Vivian Childs – Council on Books in Wartime

Edward – husband, deceased

Emmett Hale – half-brother, State Representative

Charlotte – mother-in-law

Theodore Childs – father

 

Philip Van Doren Stern – head of Council

 

Mary Kathleen Sullivan – Emmett’s mother

William Hale – adopted father

 

American Library of Nazi Burned Books

Hannah Brecht - librarian

 

Armed Services Editions

 

Senator Robert Taft

 

Althea James

Joe – brother, manager

Althea James – author, German heritage

The Unfractured Light

An Inconceivable Dark

Six-month author residency in Berlin

 

Professor Deidrich Muller

 

Deveraux Charales “Dev” – spy, turned in Adam with Otto’s help

 

Otto Koch – actor

 

Hannah Brecht

Adam Brecht

Hannah Brecht – German

 

German Library of Burned Books

 

Alfred Kantorowicz – library founder

Heinrich Mann - library president

 

Adam – brother, deceased, in concentration camp

 

Lucian – resistance meetings

 

Otto Koch

 

Natalie Clifford Burney – weekly salon

 

Bridgette Blanchett – landlady

 

Dev - actress

Berlin 1995

Vivian Hale

Emmett Hale

Martha Hale Schumacher – daughter, House of Representatives

 

Hannah Brecht

Althea James

 

For discussion:

NOTE: Page numbers are from the paperback edition.

1.       Did you like the way the author kept hinting about the story between Hannah and Althea but never told the full story until the end of the book?

2.       In Althea’s stories, “No character was ever completely good or evil, but rather they were made up of a number of traits” (page 171).  Do you like clear-cut villains and heroes?

 3.       The author used this book to emphasize the importance of reading and books.  For example:

a.       Page 69 – “a pen could destroy a nation”

b.       Page 354 – “War correspondents wrote to her that the soldiers had been allowed to bring only the most essential items onto the beaches – and for many that included thier lightweight paperbacks.”

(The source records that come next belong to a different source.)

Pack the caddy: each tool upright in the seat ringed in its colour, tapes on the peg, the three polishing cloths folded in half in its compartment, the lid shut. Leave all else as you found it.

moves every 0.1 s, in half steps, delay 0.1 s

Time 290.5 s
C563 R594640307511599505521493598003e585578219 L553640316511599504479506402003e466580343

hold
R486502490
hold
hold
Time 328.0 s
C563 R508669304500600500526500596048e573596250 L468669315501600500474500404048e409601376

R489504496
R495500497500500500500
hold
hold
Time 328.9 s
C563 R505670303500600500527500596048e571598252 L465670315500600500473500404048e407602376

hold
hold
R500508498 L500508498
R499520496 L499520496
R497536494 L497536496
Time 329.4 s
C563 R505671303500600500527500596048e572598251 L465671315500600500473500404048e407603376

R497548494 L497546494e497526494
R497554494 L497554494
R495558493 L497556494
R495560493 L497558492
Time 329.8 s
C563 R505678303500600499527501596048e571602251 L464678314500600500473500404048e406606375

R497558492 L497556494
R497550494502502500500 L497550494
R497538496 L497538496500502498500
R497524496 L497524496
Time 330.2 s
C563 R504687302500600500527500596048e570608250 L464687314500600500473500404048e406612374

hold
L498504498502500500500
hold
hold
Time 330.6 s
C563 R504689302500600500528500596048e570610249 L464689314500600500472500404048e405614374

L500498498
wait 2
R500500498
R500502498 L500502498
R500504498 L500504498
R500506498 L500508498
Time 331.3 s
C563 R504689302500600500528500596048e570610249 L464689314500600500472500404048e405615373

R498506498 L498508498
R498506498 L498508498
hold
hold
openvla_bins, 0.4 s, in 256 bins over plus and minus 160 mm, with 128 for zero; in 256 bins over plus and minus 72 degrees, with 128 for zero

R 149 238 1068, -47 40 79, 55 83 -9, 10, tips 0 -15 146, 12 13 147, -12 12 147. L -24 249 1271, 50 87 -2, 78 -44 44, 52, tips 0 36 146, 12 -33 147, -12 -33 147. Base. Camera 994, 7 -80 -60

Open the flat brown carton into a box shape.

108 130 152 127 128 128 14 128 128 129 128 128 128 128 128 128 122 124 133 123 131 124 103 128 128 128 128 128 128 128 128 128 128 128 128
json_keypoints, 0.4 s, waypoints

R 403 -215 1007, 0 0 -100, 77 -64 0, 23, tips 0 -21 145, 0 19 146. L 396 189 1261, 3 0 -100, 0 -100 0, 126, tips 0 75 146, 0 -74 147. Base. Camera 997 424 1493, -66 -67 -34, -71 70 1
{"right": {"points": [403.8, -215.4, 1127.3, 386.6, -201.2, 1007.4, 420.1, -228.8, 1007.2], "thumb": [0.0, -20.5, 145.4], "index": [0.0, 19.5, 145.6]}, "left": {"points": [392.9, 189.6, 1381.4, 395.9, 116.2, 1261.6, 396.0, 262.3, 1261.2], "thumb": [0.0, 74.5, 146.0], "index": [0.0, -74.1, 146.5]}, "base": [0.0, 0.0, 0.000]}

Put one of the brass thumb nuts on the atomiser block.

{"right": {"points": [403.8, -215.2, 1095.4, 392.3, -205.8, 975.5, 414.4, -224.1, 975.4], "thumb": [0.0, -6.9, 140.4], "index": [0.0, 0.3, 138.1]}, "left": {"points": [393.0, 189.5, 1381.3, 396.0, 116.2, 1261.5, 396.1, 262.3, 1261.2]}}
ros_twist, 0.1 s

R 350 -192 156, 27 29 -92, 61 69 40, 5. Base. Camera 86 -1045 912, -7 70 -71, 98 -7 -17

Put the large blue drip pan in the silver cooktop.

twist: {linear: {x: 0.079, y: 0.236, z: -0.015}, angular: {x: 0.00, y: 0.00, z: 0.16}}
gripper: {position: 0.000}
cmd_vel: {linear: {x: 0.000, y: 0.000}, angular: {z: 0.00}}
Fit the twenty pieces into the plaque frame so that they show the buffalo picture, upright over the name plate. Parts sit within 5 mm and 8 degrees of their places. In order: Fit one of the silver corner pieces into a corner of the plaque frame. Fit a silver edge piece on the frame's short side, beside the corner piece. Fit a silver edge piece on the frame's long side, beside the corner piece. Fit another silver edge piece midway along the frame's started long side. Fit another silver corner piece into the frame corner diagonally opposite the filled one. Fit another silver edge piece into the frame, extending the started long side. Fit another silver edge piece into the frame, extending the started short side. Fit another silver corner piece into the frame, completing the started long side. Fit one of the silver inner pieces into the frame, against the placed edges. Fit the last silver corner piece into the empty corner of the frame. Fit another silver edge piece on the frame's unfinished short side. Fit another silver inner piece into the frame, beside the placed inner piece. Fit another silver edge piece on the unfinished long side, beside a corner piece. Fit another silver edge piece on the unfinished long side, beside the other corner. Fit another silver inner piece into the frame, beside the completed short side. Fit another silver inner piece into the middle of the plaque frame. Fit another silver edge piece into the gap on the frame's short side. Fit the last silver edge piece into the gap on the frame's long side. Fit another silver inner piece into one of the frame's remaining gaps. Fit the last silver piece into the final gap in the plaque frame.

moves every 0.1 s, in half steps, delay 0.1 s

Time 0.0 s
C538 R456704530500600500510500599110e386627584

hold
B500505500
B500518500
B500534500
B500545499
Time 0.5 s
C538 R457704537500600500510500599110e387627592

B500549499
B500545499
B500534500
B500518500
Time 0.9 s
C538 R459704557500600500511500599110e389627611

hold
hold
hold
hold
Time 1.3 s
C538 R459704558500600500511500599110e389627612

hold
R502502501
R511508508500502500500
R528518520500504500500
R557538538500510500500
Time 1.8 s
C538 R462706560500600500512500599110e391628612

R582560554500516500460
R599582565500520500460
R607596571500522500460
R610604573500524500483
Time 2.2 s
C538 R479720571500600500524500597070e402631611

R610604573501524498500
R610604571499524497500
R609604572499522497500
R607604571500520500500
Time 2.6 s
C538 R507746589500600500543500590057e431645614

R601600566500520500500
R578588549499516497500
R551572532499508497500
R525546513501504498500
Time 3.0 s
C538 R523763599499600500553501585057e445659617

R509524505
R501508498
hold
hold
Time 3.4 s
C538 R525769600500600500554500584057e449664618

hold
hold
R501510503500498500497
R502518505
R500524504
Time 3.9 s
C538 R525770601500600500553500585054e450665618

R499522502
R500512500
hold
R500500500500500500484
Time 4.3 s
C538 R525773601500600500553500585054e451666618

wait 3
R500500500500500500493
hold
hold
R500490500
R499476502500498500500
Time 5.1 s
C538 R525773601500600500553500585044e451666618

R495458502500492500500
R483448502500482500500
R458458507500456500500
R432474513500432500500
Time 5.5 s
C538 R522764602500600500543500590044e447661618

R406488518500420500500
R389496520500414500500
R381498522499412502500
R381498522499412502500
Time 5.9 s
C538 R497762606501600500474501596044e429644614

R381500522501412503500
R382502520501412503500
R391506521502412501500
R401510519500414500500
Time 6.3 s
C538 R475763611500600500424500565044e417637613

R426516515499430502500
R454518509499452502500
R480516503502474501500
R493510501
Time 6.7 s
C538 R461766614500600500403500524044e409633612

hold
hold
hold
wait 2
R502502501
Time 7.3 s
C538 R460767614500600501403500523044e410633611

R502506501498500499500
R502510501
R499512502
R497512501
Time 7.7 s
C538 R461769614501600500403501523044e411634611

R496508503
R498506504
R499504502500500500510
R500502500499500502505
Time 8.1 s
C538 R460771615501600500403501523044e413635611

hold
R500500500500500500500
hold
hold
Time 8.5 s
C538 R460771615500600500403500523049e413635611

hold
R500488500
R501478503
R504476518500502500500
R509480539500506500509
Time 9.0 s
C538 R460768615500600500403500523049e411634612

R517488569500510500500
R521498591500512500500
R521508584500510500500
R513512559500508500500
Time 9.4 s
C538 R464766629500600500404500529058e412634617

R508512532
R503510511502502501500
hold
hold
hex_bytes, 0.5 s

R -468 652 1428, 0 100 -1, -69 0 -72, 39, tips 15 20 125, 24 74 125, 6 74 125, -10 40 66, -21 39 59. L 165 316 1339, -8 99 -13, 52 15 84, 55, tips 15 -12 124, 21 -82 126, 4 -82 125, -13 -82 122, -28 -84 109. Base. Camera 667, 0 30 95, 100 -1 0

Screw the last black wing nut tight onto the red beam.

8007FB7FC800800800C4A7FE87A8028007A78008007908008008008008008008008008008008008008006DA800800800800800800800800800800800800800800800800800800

c.       Pages 370 – 371 – “What Viv loves best, though, was the general consensus that books were not just books.  They were stories that helped the exhausted men overseas remember what they were fighting for – freedom of thought, American values, antifascist sentiment.”

Were there any other ideas you found interesting or important?

4.       In talking about the ASE project, Viv said, “I don’t think the author’s job is always to change the world.  I think sometimes it ‘s to make it more enjoyable” (page 336).  Can you think of any books that influenced your thought process or, on the other hand, provided pure enjoyment?

5.       When Hannah was speaking at the event in support of the ASE program, she said wonders “what the moment was that we lost Germany I knew…sometimes I think it was the moment right before the gasoline was poured on the books. The moment the most educated country in the world willingly, joyously, wholeheartedly turned away from knowledge” (page 362).   Do you agree?

6.       Speaking of history, she said “history is built on moments that feel insignificant” (page 363).  Can you think of any other examples of this?

7.       Does Dev’s smuggling hundreds of Jews out of Germany counterbalance her part in Adam’s betrayal?

8.       Discuss your reading experience.  Did this book make you think?  Was it enjoyable?